Железная кость
Шрифт:
4
Это лишь для него было внове — платить за возможность простора, обзора трудовой усталостью тела, мозолями, потом, тем же обыкновенным, чем платили здесь все. Для него, человека, который ничего тяжелее мобильника и обшитого мягкой кожей руля вездехода двадцать лет как в руках не держал и орудовал только идеями денежных, электрических, сталеплавильных и живых человеческих сил. Это лишь у него ныли шея, лопатки, все мышцы, к окончанию смены забитые каменной болью, а потом началось: каждый новый гребок унимал, заглушал, разбивал эту боль добавляемой новой, живительной болью; ощущал он под кожей появление новых каких-то туго скрученных, толстых и способных выдерживать большие разрывные усилия тяжей, и уже не подламывались ноги, и чугунный совок больше не выворачивался из припаянных к древку ладоней; все, что прежде, недавно в составе его исходило ледащей лошадиной дрожью и кричало: не можем, прекращай это все, а не то мы полезем сейчас из тебя, — начинало теперь удивляться себе, добавлению стального в состав, и настывший по днищу, выгребному бассейну свинцово тяжелый, вовсе не поддававшийся мышцам бетон с каждым днем отрывался все легче, становился могущей свободно быть перелопаченной нормой. Извлекал из лопаты он прок, из железной коробки,
Наконец он увидел Ишим целиком. Не четыре локальные зоны, не жилой городок, обнесенный трехметровым бетонным забором, не шахтерский поселок с центральной площадью-плацем, со своей двухэтажной школой, санчастью (клеткой для Станиславы), пищевым комбинатом, котельной, баней, а все восемь гектаров неволи и землю, на которой построили зону. Вид сверху: два неравных квадрата — вдвое меньший жилой, рассеченный заборными сетками и застроенный тесно бараками, и большой, с лоскутами забеленной цементом земли меж бетонными плитами и пирамидами щебня. Жилой квадрат лежал южнее (юго-запад?), промзона — севернее (северо-восток?), своей северной границей примыкая к промзоне вольной, истинной, огромной: там сразу следом за забором начинались задворки сдохшего ремонтного завода — со штабелей Угланов видел поеденные ржой и заросшие травой одноколейки и протяжные стойла депо, из которых выпирали чумазыми тепловозными мордами поездные составы: все покрылось лишайником и никем не лечилось, но откуда-то издалека долетали до слуха железнодорожные стуки и вздохи; близость этой товарной? узловой? сортировочной? станции подымала внутри него рвущий простор, совершенно звериную тягу, дававшую ложное ощущение телесной всесильности: разбежаться, взлететь, разом перемахнуть, приземлившись, как кошка, по ту сторону зоны, и таким вот ничтожным казался трехметровый слоновий забор со стальными штырями-«ресничками» и зубастой армированной «егозой» по гребню.

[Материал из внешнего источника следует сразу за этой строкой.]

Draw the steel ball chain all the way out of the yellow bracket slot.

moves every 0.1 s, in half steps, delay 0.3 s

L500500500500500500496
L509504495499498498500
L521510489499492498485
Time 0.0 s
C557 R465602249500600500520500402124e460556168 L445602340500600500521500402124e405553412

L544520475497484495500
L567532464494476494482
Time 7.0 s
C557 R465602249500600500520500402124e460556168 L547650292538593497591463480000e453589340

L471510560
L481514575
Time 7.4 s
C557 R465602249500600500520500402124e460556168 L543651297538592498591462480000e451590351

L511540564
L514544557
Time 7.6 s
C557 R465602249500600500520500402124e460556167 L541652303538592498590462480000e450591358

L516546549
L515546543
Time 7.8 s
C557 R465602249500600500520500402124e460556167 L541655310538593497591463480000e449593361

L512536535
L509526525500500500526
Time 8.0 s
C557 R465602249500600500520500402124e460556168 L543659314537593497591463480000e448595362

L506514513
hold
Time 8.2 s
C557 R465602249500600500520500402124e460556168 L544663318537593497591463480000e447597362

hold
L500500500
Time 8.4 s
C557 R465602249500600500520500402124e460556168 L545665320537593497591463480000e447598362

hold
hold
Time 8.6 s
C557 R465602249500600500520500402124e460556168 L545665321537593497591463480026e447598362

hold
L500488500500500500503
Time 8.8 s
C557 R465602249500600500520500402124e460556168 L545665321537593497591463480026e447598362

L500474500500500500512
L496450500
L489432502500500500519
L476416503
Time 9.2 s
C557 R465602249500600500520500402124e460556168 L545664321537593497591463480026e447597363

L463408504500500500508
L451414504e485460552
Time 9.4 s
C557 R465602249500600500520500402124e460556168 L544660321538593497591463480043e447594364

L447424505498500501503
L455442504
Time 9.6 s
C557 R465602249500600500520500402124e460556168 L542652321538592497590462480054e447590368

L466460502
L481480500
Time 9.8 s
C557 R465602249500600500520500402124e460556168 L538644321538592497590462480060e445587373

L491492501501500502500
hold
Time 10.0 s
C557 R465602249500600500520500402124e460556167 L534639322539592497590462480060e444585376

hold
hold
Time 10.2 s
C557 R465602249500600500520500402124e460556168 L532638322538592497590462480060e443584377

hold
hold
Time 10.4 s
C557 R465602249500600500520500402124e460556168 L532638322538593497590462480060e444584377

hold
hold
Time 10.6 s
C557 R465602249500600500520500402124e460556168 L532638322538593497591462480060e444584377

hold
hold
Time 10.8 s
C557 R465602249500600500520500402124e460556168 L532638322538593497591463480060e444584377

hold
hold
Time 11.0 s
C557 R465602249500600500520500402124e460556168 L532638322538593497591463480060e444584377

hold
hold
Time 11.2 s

Всего в каких-то трех часах ровно-остервенелого автомобильного лёта, в 160 километрах отсюда, пролегала граница со степным Казахстаном, непрерывная только на бумаге и в «Гугле» и расстрельно, решетчато, высоковольтно перекрытая только на железнодорожных путях и потоковых трассах — совершенно бесплотно-воздушная на протяжении сотен километров степных большаков: там никто не живет, там пространство, земля служат уничтожению, а не нуждам двуногих. Засадили его вот сюда, выбрав точку на карте подальше от обеих столиц, миллионников, и не важно, поближе к чему, — не подумав, в арктическом знании, что Угланов — животное целиком кабинетное, что не может мужчина никогда забеременеть, а Угланов — физически взять и уйти.
Ну а может? Снимок местности в «Гугле» на планшете открыть? Федеральные трассы, речушки, равнины? Закупить себе аборигенов, что протянут дорожку сигнальных огней и подгонят машинку под задницу, раздобудут моторку, схоронят под ельником? Мозговую полнейшую чуял он нищету, неспособность начинить своей волей вот это пространство, пустыню, страну, так живущую, словно никакого Угланова нет в ней и ее география для Угланова — точка.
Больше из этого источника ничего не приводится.